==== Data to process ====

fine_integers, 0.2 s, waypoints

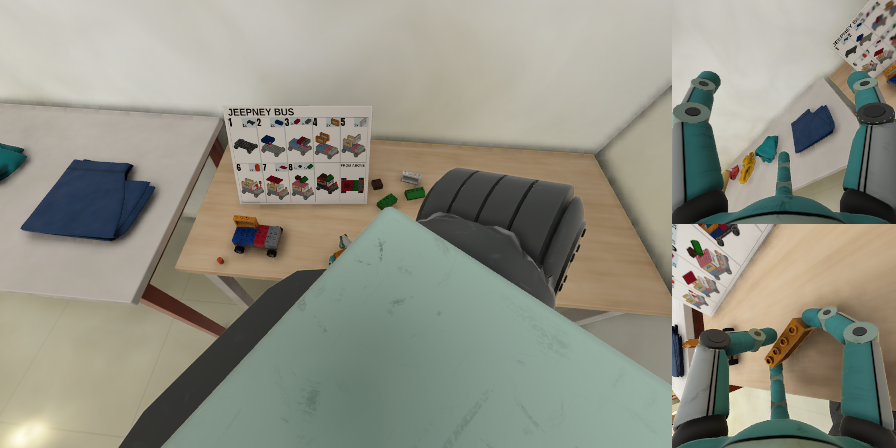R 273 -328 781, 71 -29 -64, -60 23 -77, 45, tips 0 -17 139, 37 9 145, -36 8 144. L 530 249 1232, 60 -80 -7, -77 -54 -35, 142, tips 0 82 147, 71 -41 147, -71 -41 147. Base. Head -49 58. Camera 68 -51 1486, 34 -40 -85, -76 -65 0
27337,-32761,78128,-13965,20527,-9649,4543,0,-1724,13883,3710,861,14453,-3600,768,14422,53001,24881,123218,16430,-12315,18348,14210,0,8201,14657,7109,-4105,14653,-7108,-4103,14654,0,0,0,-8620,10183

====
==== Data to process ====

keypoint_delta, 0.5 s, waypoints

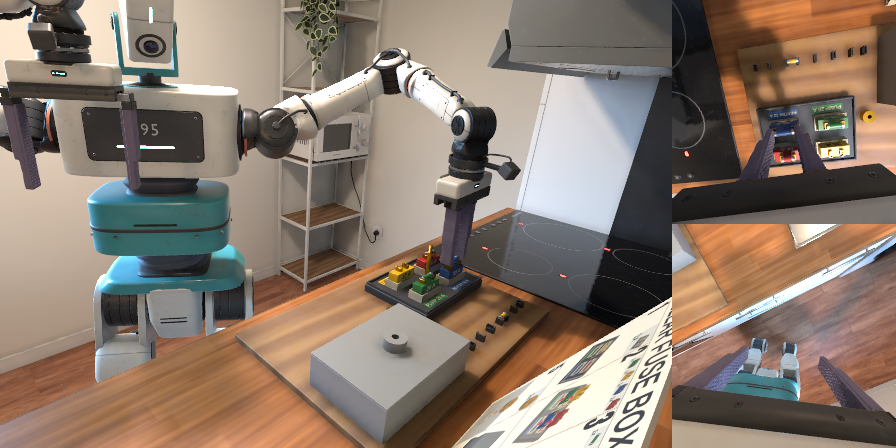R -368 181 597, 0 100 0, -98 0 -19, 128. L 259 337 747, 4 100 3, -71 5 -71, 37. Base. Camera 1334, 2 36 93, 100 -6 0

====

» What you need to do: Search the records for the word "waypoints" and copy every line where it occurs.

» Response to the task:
fine_integers, 0.2 s, waypoints
keypoint_delta, 0.5 s, waypoints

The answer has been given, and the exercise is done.